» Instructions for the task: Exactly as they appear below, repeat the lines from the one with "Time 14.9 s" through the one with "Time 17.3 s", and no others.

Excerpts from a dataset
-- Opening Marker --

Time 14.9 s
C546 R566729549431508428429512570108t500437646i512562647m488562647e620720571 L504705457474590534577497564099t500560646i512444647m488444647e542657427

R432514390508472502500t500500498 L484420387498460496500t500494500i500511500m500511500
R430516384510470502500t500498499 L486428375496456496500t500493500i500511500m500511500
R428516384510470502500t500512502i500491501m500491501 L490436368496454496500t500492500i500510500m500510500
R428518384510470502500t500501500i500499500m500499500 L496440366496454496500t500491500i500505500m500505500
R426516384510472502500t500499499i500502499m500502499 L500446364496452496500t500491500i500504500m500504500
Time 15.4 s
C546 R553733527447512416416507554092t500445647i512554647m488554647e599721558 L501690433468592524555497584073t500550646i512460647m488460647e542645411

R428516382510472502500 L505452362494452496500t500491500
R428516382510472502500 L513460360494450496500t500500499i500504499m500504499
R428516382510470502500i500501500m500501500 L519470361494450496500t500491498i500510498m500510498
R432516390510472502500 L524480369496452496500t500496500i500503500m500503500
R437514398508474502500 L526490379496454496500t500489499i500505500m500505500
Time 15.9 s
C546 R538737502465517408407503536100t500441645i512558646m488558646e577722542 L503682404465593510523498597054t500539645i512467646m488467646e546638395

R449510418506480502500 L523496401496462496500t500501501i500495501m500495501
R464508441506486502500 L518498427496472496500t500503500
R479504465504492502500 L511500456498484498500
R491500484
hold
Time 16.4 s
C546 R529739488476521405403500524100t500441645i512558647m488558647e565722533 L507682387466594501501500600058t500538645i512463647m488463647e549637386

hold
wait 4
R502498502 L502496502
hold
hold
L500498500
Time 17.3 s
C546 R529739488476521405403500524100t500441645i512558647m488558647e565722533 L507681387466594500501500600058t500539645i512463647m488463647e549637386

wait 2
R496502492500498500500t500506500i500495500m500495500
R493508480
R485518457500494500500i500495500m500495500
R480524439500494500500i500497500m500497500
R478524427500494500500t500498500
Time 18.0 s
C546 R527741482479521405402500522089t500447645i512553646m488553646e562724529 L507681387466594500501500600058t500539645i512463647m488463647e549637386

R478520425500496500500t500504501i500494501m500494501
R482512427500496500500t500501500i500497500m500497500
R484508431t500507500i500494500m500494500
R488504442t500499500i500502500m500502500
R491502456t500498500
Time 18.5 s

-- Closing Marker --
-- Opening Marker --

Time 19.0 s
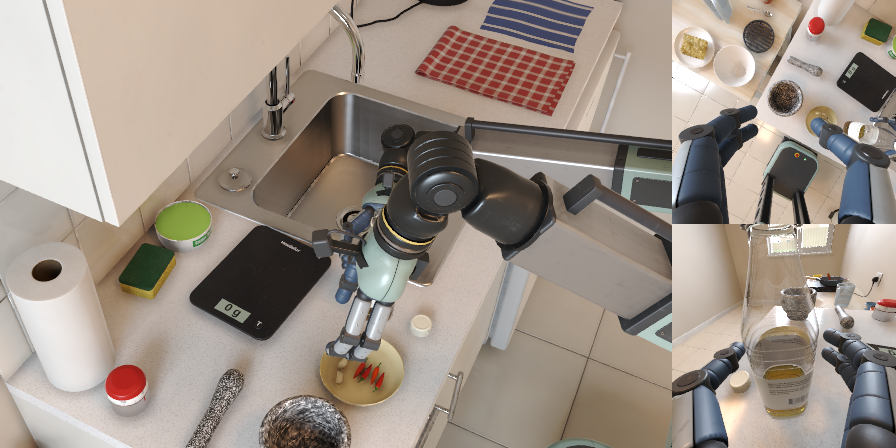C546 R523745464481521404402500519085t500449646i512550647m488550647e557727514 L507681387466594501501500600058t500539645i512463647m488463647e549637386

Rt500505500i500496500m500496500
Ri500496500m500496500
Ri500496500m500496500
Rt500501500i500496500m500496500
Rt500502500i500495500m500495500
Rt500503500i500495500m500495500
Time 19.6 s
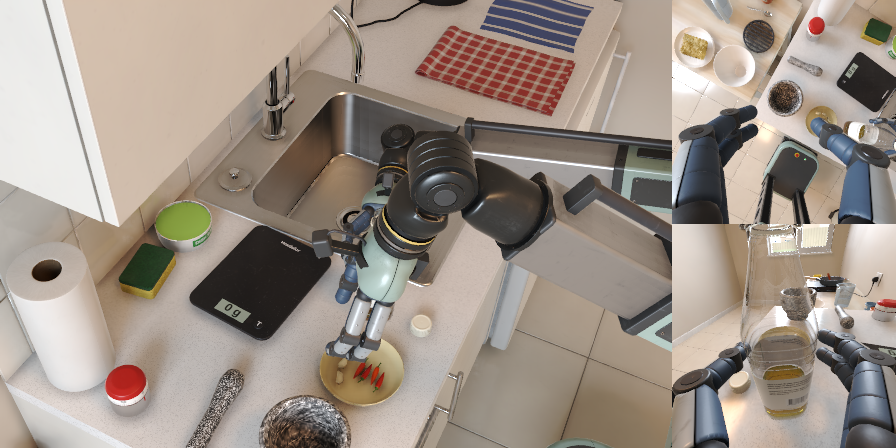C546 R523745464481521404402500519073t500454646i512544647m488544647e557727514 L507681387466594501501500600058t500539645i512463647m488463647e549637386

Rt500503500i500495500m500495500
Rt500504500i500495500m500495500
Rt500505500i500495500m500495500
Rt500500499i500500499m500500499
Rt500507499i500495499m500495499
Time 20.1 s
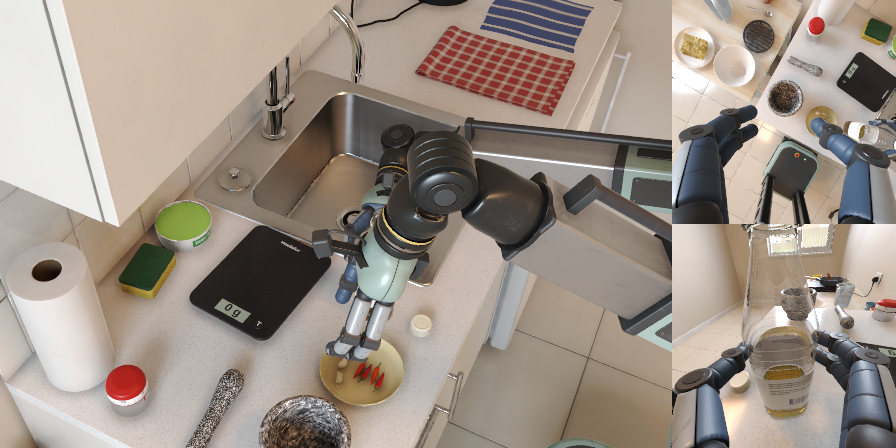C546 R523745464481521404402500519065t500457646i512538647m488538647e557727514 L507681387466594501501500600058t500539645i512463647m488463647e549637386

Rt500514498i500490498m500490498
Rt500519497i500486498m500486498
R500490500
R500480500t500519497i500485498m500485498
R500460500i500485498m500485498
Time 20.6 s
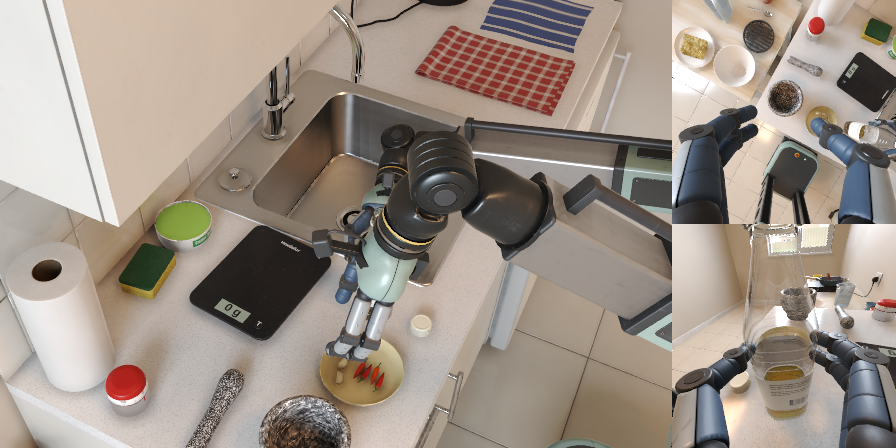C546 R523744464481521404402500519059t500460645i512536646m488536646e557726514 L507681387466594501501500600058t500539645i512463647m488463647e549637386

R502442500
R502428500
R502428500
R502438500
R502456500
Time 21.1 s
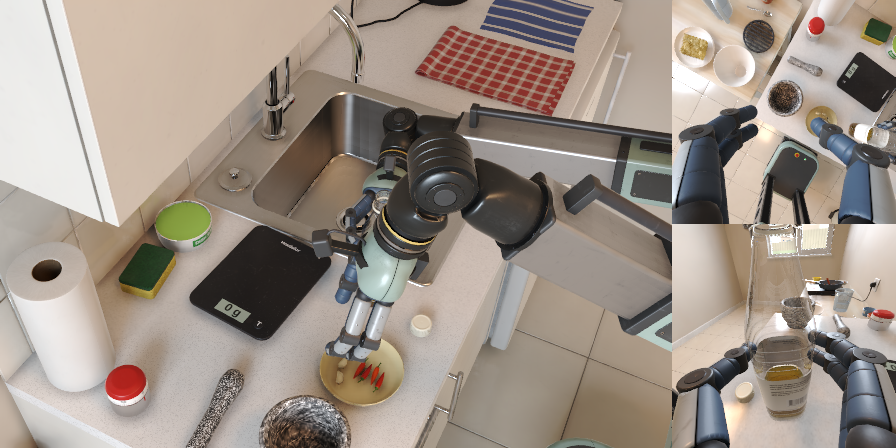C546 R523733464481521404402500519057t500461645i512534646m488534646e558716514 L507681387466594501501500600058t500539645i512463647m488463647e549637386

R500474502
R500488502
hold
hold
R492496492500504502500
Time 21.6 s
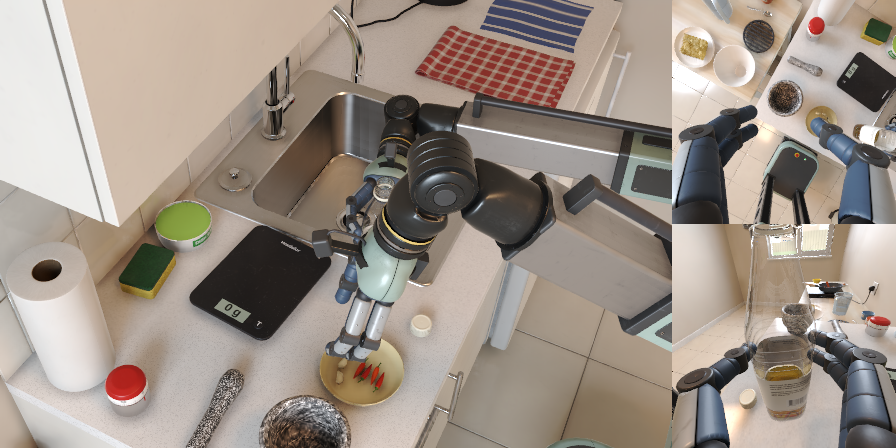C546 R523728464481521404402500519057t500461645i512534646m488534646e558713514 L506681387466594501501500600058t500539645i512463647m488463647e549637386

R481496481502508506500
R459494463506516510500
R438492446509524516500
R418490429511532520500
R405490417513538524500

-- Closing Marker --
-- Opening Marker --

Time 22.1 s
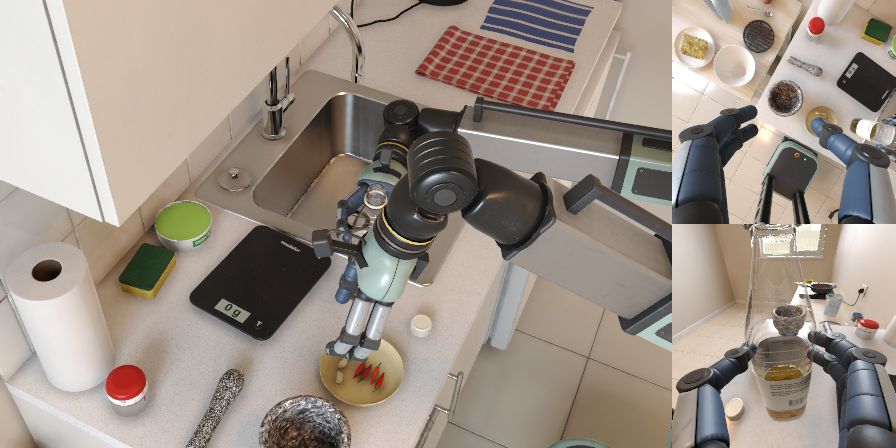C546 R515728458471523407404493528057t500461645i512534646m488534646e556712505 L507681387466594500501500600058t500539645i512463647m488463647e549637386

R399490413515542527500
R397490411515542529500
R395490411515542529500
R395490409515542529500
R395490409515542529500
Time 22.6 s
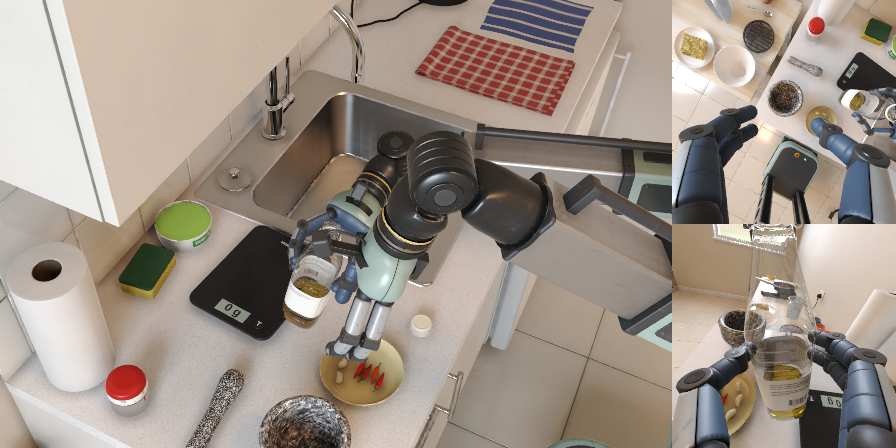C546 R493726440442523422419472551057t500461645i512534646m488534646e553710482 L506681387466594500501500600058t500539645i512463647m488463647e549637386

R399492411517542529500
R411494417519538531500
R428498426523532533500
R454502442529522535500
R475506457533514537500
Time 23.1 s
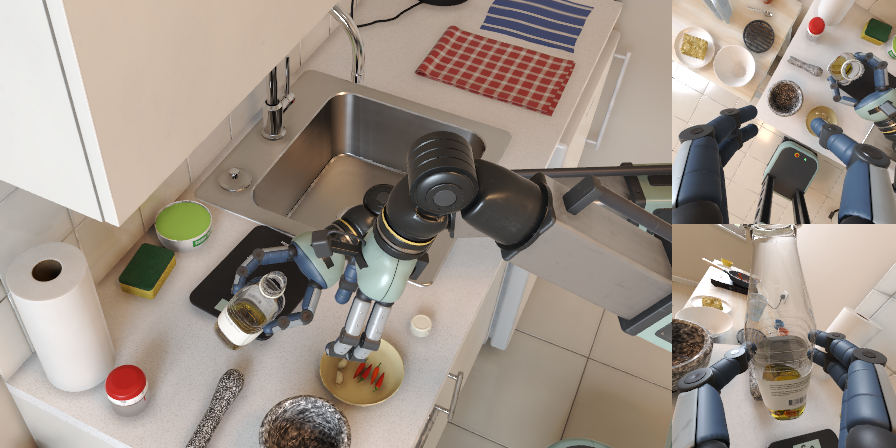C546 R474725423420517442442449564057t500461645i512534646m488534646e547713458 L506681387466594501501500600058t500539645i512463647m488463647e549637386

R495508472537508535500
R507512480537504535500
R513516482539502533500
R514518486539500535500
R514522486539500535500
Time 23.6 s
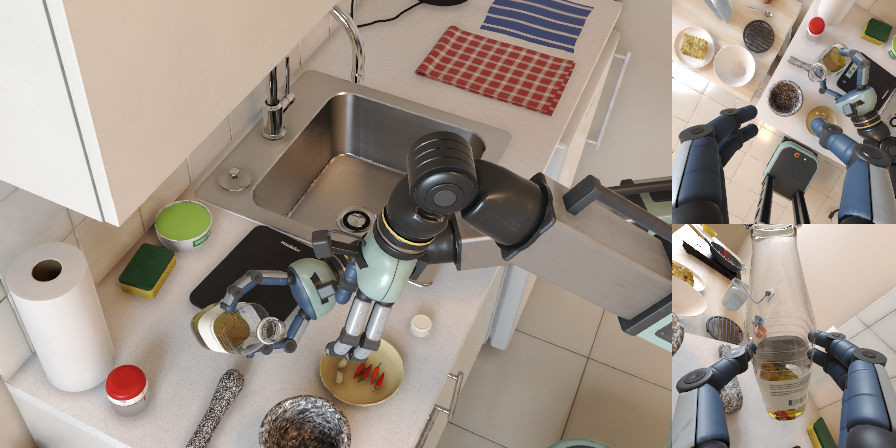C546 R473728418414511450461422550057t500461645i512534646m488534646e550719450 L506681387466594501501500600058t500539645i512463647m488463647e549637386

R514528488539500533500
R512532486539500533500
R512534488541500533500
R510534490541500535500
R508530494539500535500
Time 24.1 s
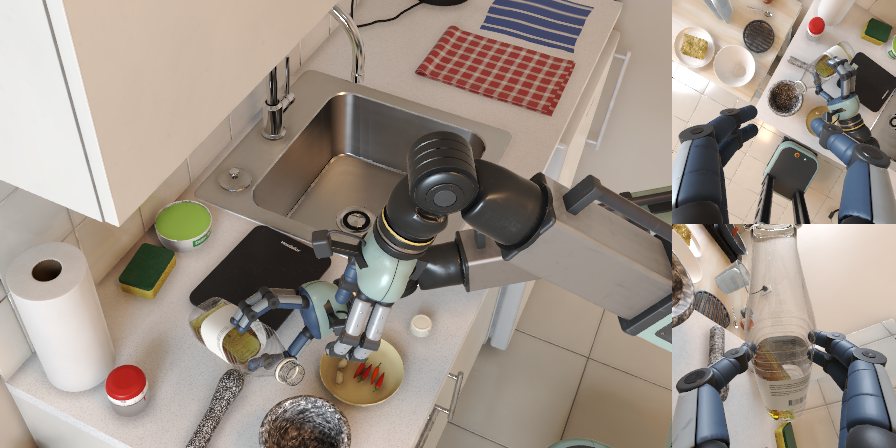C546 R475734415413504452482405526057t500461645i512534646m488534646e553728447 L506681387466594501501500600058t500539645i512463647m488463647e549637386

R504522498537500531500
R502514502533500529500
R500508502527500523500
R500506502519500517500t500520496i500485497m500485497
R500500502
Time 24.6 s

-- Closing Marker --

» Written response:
Time 14.9 s
C546 R566729549431508428429512570108t500437646i512562647m488562647e620720571 L504705457474590534577497564099t500560646i512444647m488444647e542657427

R432514390508472502500t500500498 L484420387498460496500t500494500i500511500m500511500
R430516384510470502500t500498499 L486428375496456496500t500493500i500511500m500511500
R428516384510470502500t500512502i500491501m500491501 L490436368496454496500t500492500i500510500m500510500
R428518384510470502500t500501500i500499500m500499500 L496440366496454496500t500491500i500505500m500505500
R426516384510472502500t500499499i500502499m500502499 L500446364496452496500t500491500i500504500m500504500
Time 15.4 s
C546 R553733527447512416416507554092t500445647i512554647m488554647e599721558 L501690433468592524555497584073t500550646i512460647m488460647e542645411

R428516382510472502500 L505452362494452496500t500491500
R428516382510472502500 L513460360494450496500t500500499i500504499m500504499
R428516382510470502500i500501500m500501500 L519470361494450496500t500491498i500510498m500510498
R432516390510472502500 L524480369496452496500t500496500i500503500m500503500
R437514398508474502500 L526490379496454496500t500489499i500505500m500505500
Time 15.9 s
C546 R538737502465517408407503536100t500441645i512558646m488558646e577722542 L503682404465593510523498597054t500539645i512467646m488467646e546638395

R449510418506480502500 L523496401496462496500t500501501i500495501m500495501
R464508441506486502500 L518498427496472496500t500503500
R479504465504492502500 L511500456498484498500
R491500484
hold
Time 16.4 s
C546 R529739488476521405403500524100t500441645i512558647m488558647e565722533 L507682387466594501501500600058t500538645i512463647m488463647e549637386

hold
wait 4
R502498502 L502496502
hold
hold
L500498500
Time 17.3 s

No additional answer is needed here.